The Business Times

New Mexican president allocates 464.4b pesos for state oil company to boost output next year

Published Sun, Dec 16, 2018 · 10:57 PM

[MEXICO CITY] Mexican president Andres Manuel Lopez Obrador is boosting Petroleos Mexicanos' budget to 464.6 billion pesos (S$31.6 billion) next year to reverse flagging oil production and increase domestic fuel output.

Mr Lopez Obrador is proposing that Pemex invest 211 billion pesos in exploration and production in 2019. That's a 26 per cent increase compared to last year, when Pemex planned to invest 168 billion pesos in the unit, according to the finance ministry. Oil production is expected to stabilise at 1.847 million barrels a day in 2019 with Mexico's oil mix estimated at US$55 a barrel, the ministry said.

The budget reflects Mr Lopez Obrador's ambition to wean Mexico from foreign fuel imports, which have been rising due to growing demand and lack of investment in refineries. To do that, the president plans to build a new refinery and refurbish the run-down existing ones, while increasing domestic oil production to feed the plants. Pemex is importing light oil from the US for the first time to make up for the crude shortfall at its refineries.

"It's an embarrassment that we are buying light oil for our refineries. If we don't have the primary material, we can't do anything," Mr Lopez Obrador told a crowd of oil workers on Saturday morning at the port of Ciudad del Carmen, Campeche, an oil hub that the president has promised will be the new Pemex headquarters. "We are going to rescue our dear Mexico and the national oil industry."

Reduce Costs

Mr Lopez Obrador has shrugged off investor concerns that his government will worsen Pemex's fiscal situation. The beleaguered Mexican driller is the largest Latin American corporate borrower, with US$106 billion in financial debt. "We are going to invest where we know there's oil and where it costs less to extract it," he said. "We are going to reduce costs."

Under a new six-year business plan, Pemex's oil production will rise 52 per cent to 2.624 million barrels a day by the end of 2024, up from 1.730 million daily barrels today, the company's new chief executive officer, Octavio Romero, said at the event in Campeche alongside Mr Lopez Obrador.

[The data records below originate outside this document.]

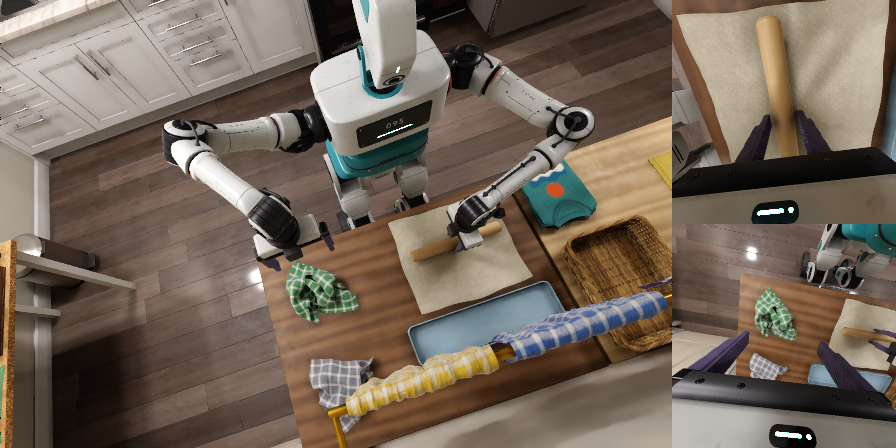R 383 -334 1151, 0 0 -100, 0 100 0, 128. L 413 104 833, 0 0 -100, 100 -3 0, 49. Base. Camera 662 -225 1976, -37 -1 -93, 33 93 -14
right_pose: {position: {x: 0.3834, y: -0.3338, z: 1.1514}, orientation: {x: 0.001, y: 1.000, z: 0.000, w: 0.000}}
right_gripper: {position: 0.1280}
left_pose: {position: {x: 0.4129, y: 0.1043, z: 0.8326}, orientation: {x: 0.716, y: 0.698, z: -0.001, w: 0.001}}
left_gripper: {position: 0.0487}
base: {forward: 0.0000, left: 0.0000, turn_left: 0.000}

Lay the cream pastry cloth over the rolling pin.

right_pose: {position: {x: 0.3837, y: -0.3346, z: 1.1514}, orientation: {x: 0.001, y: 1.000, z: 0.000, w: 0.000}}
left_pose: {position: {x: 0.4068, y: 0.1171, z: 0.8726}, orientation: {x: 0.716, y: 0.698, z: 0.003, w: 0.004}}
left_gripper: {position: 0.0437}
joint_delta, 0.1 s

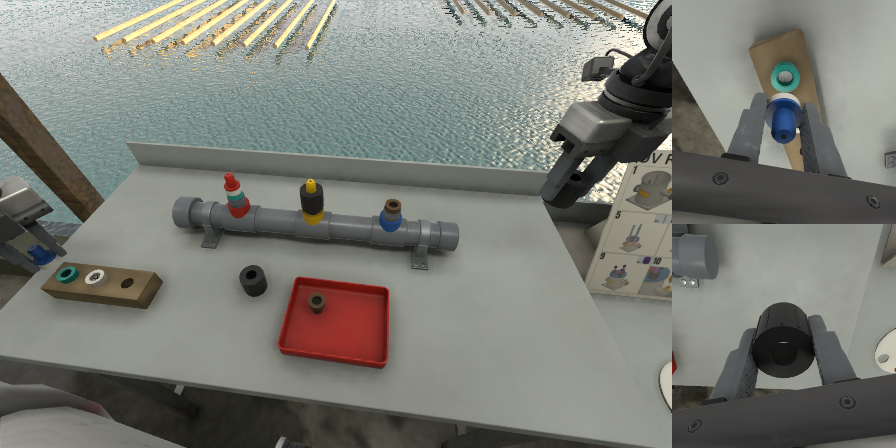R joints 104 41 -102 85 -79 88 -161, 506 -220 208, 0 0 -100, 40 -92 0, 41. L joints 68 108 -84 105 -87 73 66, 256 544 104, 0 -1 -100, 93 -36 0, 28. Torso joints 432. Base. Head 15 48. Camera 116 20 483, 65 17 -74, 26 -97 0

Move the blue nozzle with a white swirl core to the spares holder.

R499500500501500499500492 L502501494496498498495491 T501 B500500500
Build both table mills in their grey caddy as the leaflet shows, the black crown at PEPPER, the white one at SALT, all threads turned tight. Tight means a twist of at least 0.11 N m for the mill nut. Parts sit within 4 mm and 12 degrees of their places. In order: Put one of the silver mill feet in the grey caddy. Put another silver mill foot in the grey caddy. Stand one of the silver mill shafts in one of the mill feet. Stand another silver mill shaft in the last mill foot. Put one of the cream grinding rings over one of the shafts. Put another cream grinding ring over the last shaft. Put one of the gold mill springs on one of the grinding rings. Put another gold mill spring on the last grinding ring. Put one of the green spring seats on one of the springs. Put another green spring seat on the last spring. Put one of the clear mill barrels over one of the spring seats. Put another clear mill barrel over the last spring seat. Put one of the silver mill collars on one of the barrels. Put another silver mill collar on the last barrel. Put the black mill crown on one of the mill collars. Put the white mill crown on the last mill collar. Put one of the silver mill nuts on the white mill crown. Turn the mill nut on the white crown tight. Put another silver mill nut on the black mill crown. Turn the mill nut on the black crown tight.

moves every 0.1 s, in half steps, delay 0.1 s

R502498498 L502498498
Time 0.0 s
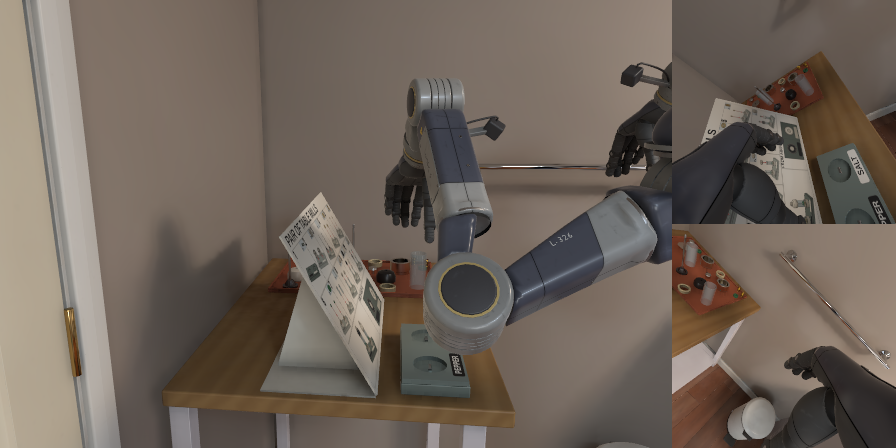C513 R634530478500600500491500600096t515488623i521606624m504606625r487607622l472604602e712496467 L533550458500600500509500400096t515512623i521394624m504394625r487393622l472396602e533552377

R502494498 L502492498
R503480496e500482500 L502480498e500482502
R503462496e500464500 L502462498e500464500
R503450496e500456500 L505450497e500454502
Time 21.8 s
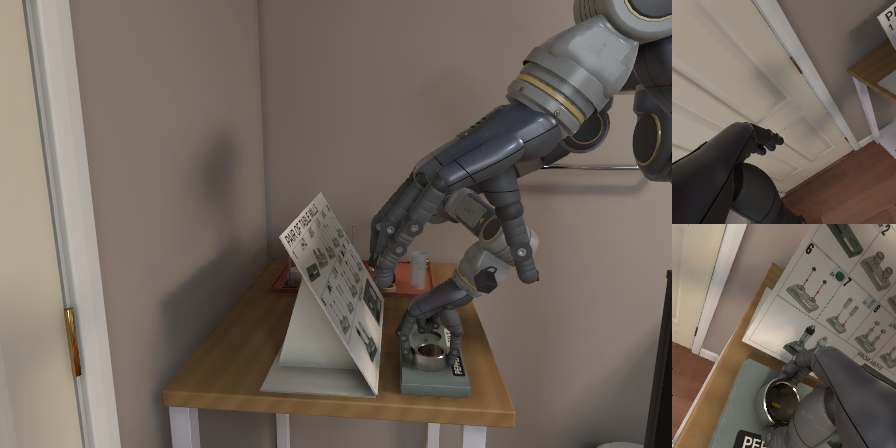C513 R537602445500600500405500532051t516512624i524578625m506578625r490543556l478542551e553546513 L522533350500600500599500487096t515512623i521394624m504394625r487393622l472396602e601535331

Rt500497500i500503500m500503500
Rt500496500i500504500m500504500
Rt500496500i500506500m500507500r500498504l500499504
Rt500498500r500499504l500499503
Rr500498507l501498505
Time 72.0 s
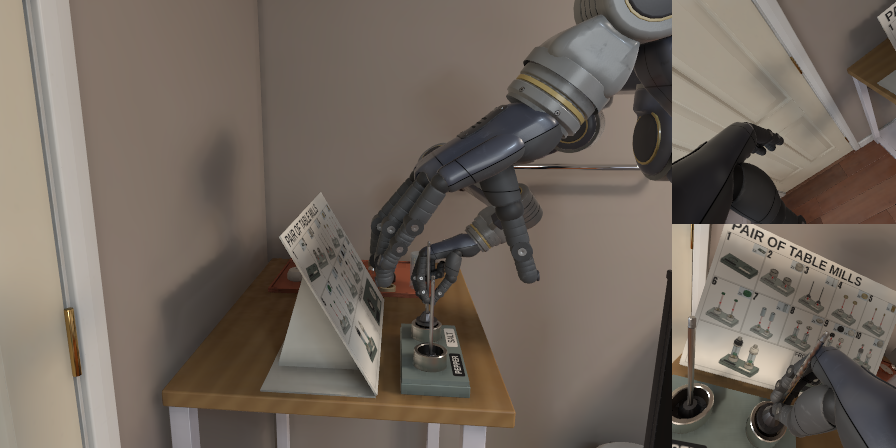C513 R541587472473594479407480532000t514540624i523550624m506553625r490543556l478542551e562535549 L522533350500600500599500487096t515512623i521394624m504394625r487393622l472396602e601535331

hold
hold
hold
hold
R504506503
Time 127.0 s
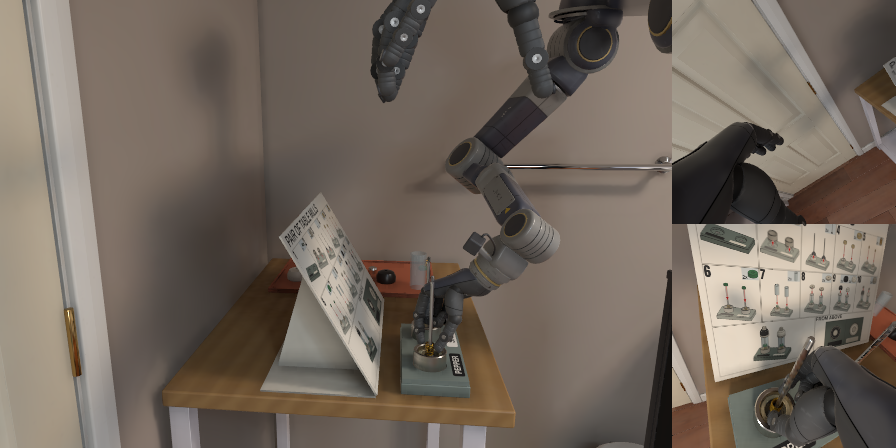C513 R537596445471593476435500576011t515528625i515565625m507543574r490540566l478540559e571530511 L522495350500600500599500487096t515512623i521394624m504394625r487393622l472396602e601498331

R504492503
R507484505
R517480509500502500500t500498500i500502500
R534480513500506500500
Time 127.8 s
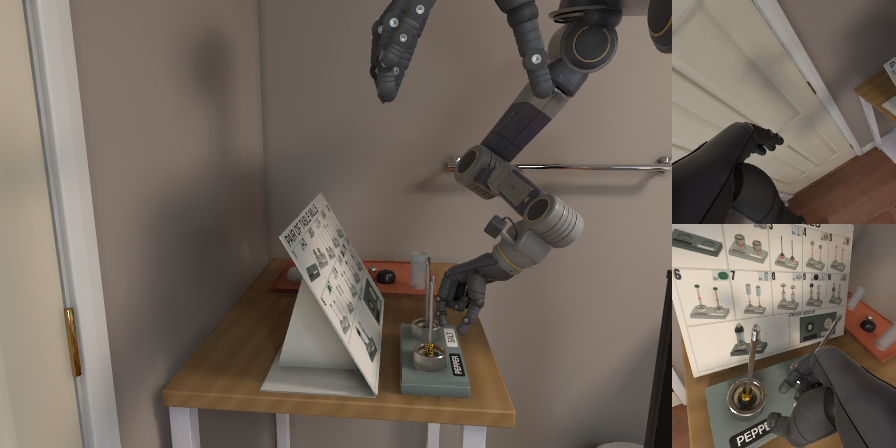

Pemex's output has declined every year since 2004, almost halving in that time.

The plan will focus on onshore and shallow water areas in the southeast basins as well as conventional areas in the northern basins, Mr Romero said. As many as 20 fields will have new drilling and infrastructure contracts awarded by the end of January. Exploration investment will be increased by 10 per cent each year, he added.

Ixachi Field

The boost in funds could help Pemex expand its major Ixachi field in Veracruz, which is believed to contain 1.3 billion barrels of oil equivalent in proven, probable and possible, or "3P", reserves.

The plan to build an US$8 billion refinery in his home state of Tabasco and revitalise Mexico's existing six plants could divert Pemex's resources away from drilling. The president has also called for a hiatus on new oil auctions for at least three years. This week, Mexico's oil regulator CNH postponed a Pemex farm-out tender and canceled the country's next two bid rounds planned for Feb 14 so the government could review oil contracts and energy policy.